Je propose à mon oncle Lisboète de m’accompagner dans ce voyage à travers l’histoire la plus caractéristique de cet autre pays qui est le miens.

Sa première réaction fut de me dire : « encore une pièce sur la nuit du 24 avril, il y en a tant eu… je n’ai pas spécialement envie d’en voir encore une autre…mais bon, si tu es seule, je viendrai avec toi…».

 

Entre temps, sa curiosité est telle, qu’il se rend sur le site du Théâtre et s’aperçoit que la plus part des acteurs font parti des meilleurs acteurs du pays : Vitor Norte, João Lagarto, Paulo Pires, Sofia Sa Da Bandeira, Joana Santos et d’autres noms qui, jusqu’à lors m’étaient inconnus.

 

J’oublie d’en parler à tous les stagiaires mais je partage avec mes colocataires mon envie pour cette pièce.
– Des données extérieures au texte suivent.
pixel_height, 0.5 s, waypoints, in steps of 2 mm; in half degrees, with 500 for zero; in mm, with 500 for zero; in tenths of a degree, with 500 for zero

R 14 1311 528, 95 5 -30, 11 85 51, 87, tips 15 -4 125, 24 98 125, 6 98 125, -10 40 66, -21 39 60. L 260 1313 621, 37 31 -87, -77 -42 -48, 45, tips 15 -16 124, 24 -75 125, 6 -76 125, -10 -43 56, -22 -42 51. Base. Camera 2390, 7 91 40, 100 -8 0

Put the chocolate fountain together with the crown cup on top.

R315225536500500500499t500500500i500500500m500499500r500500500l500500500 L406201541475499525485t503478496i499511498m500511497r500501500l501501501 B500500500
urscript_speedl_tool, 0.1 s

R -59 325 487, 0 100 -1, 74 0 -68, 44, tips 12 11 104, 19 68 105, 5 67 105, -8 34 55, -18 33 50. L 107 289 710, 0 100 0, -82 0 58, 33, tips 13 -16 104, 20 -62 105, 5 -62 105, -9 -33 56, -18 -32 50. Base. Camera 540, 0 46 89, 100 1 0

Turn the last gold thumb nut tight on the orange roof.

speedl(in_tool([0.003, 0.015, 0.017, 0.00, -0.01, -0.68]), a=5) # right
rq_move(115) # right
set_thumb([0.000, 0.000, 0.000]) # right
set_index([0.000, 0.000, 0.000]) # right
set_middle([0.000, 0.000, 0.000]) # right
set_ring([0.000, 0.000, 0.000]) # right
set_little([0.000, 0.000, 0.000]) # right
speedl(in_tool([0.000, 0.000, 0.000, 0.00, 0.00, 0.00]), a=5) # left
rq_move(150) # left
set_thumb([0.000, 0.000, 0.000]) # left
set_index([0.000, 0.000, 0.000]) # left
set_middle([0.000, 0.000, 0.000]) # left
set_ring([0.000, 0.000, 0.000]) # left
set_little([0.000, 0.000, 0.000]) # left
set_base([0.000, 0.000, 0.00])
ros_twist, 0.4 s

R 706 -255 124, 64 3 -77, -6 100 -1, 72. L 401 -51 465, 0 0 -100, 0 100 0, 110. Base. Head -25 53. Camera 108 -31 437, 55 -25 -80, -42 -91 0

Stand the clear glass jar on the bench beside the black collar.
Ils sont dispo et motivés pour venir samedi, mais le théâtre est complet. Je ne réserve donc que deux places pour la dernière…

La dernière, c’était hier et le théâtre était de nouveau complet. Succès jusqu’au bout, wahoo !!

 

  1. II.                Théâtre da Trindade:

 

J’arrive une heure avant pour prendre mes places.

C’est la première fois que j’entre dans un vrai théâtre (ben, quoi, il n’est jamais trop tard !!).

Du coup, j’ai le temps de faire le tour du quartier avec mon oncle et de visiter secrètement les lieux avant que  les « trois coups de théâtre » ressurgissent…

 

Je suis stupéfaite par la beauté de ce théâtre, c’est juste magnifique et d’une grande classe.

Dommages, mon appareil photo me fait  faux-bond au moment où je veux capturer ce que j’ai devant les yeux.

De retour chez moi, je recherche alors l’histoire de ce théâtre et note les grandes lignes qui  s’en suivent.

 

 

 

 

Situé dans l’un des quartiers les plus anciens de Lisbonne entre le Chiado et Bairro Alto, le Théâtre da Trindade fut construit au XIXème siècle.

Témoignage de cette époque, o Trindade transporte avec lui la mémoire d’un temps où la bourgeoisie Lisboète se plaisait à assister aux représentations organisées par les théâtres  qui animent encore ce quartier: les théâtres Sao Carlos, S. Luiz, Dona Maria II, et Trindade.

Les grandes dates :

            1735 à 1755 (année du tremblement de terre) : Première tentative d’implantation  d’un  Théâtre Populaire de l’Opéra à Lisbonne (l’Académie da Trindade).

1866 : Le théâtre naît à l’initiative de Franscisco Palha, un imprésario, homme de lettres et directeur théâtral.

1867 : Le Salon da Trindade, contigu au Théâtre et ouvre ses portes sur des salles de bals, de concerts et conférences.

30 novembre 1867 : Le Théâtre est à son tour inauguré lors d’un gala d’honneur en présence de la famille royale et devient rapidement un endroit élégant de la capitale.

1921 : l´Anglo Portuguese Telephone Company acquiert le Salon da Trindade et procède à sa démolition.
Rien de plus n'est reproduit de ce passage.